Plotting libraries focussing on the grammar of graphics are really targeting these grouped plots. For example, the plotting of the resulting counts can be expressed in the grammar of graphics:


In [20]:
(p9.ggplot(survived_stat, 
           p9.aes(x='Survived', y='count', fill='factor(Survived)'))
    + p9.geom_bar(stat='identity', position='dodge')
    + p9.facet_wrap(facets='Pclass'))


Out[20]:
<ggplot: (8738654613509)>

Moreover, these count operations are embedded in the typical Grammar of Graphics packages and we can do these operations directly on the original titanic data set in a single coding step:


In [21]:
(p9.ggplot(titanic,
           p9.aes(x='Survived', fill='factor(Survived)'))
    + p9.geom_bar(stat='count', position='dodge')
    + p9.facet_wrap(facets='Pclass'))


Out[21]:
<ggplot: (8738654587613)>
Remember:
  • The Grammar of Graphics is especially suitbale for these so-called tidy dataframe representations (check here for more about `tidy` data)
  • plotnine is a library that supports the Grammar of graphics

Building a plotnine graph

Building plots with plotnine is typically an iterative process.

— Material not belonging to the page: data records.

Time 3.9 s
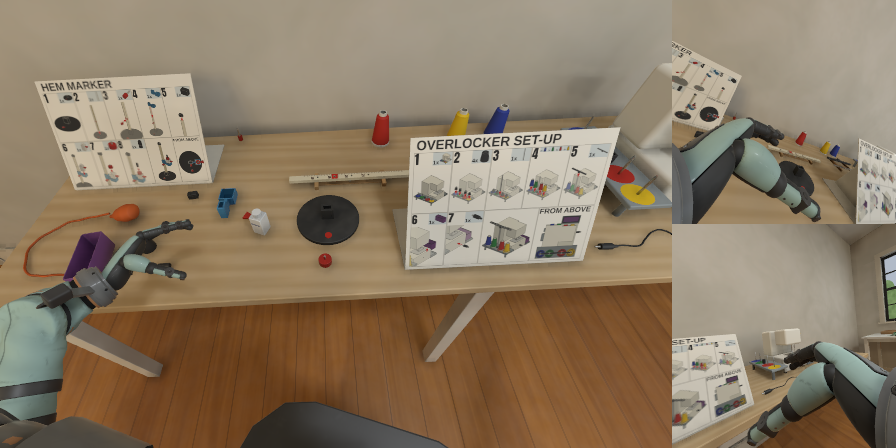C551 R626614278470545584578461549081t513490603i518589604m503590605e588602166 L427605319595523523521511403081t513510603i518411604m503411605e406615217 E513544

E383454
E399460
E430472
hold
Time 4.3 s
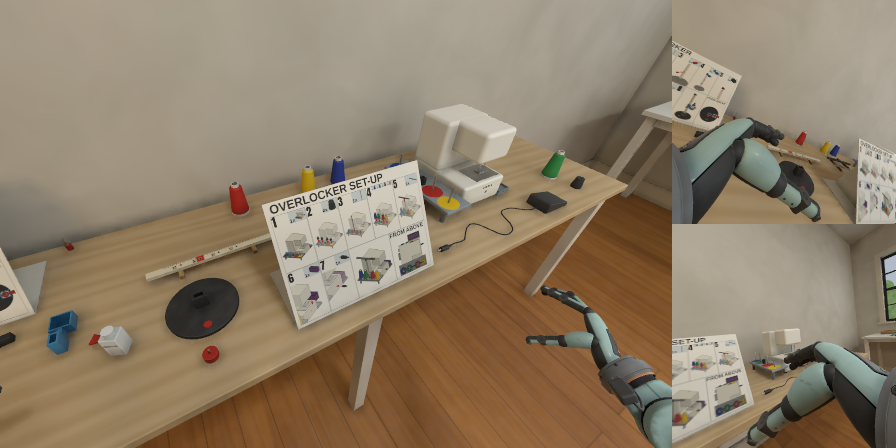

As illustrated in the introduction, a graph is setup by layering different elements on top of each other using the + operator. putting everything together in brackets () provides Python-compatible syntax.

data

  • Bind the plot to a specific data frame using the data argument:

In [22]:
(p9.ggplot(data=titanic))


Out[22]:
<ggplot: (8738654625505)>

We haven 't defined anything else, so just an empty figure is available.

aesthestics

  • Define aesthetics (aes), by selecting variables used in the plot and linking them to presentation such as plotting size, shape color, etc. You can interpret this as: how the variable will influence the plotted objects/geometries:

The most important aes are: x, y, alpha, color, colour, fill, linetype, shape, size and stroke


In [23]:
(p9.ggplot(titanic,
           p9.aes(x='factor(Pclass)', y='Fare')))


Out[23]:
<ggplot: (8738654341497)>

geometry

  • Still nothing plotted yet, as we have to define what kind of geometry will be used for the plot. The easiest is probably using points:

In [24]:
(p9.ggplot(titanic,
           p9.aes(x='factor(Pclass)', y='Fare'))
     + p9.geom_point()
)


Out[24]:
<ggplot: (8738654223565)>
EXERCISE:
  • Starting from the code of the last figure, adapt the code in such a way that the Sex variable defines the color of the points in the graph.
  • As both sex categories overlap, use an alternative geometry, so called geom_jitter

In [25]:
(p9.ggplot(titanic,
           p9.aes(x='factor(Pclass)', y='Fare', color='Sex'))
     + p9.geom_jitter()
)


Out[25]:
<ggplot: (8738654322953)>

These are the basic elements to have a graph, but other elements can be added to the graph:

labels


In [26]:
(p9.ggplot(titanic,
           p9.aes(x='factor(Pclass)', y='Fare'))
     + p9.geom_point()
     + p9.xlab("Cabin class")
)


Out[26]:
<ggplot: (8738654159745)>

facets

  • Use the power of groupby and define facets to group the plot by a grouping variable:

In [27]:
(p9.ggplot(titanic,
           p9.aes(x='factor(Pclass)', y='Fare'))
     + p9.geom_point()
     + p9.xlab("Cabin class")
     + p9.facet_wrap('Sex')#, dir='v')
)


Out[27]:
<ggplot: (8738654159473)>

scales

  • Defining scale for colors, axes,...

For example, a log-version of the y-axis could support the interpretation of the lower numbers:


In [28]:
(p9.ggplot(titanic,
           p9.aes(x='factor(Pclass)', y='Fare'))
     + p9.geom_point() 
     + p9.xlab("Cabin class")
     + p9.facet_wrap('Sex')
     + p9.scale_y_log10()
)


/home/stijnvanhoey/miniconda3/envs/DS-python-data-analysis/lib/python3.7/site-packages/pandas/core/series.py:856: RuntimeWarning: divide by zero encountered in log10
  result = getattr(ufunc, method)(*inputs, **kwargs)
Out[28]:
<ggplot: (8738654159713)>

theme


In [29]:
(p9.ggplot(titanic,
           p9.aes(x='factor(Pclass)', y='Fare'))
     + p9.geom_point() 
     + p9.xlab("Cabin class")
     + p9.facet_wrap('Sex')
     + p9.scale_y_log10()
     + p9.theme_bw()
)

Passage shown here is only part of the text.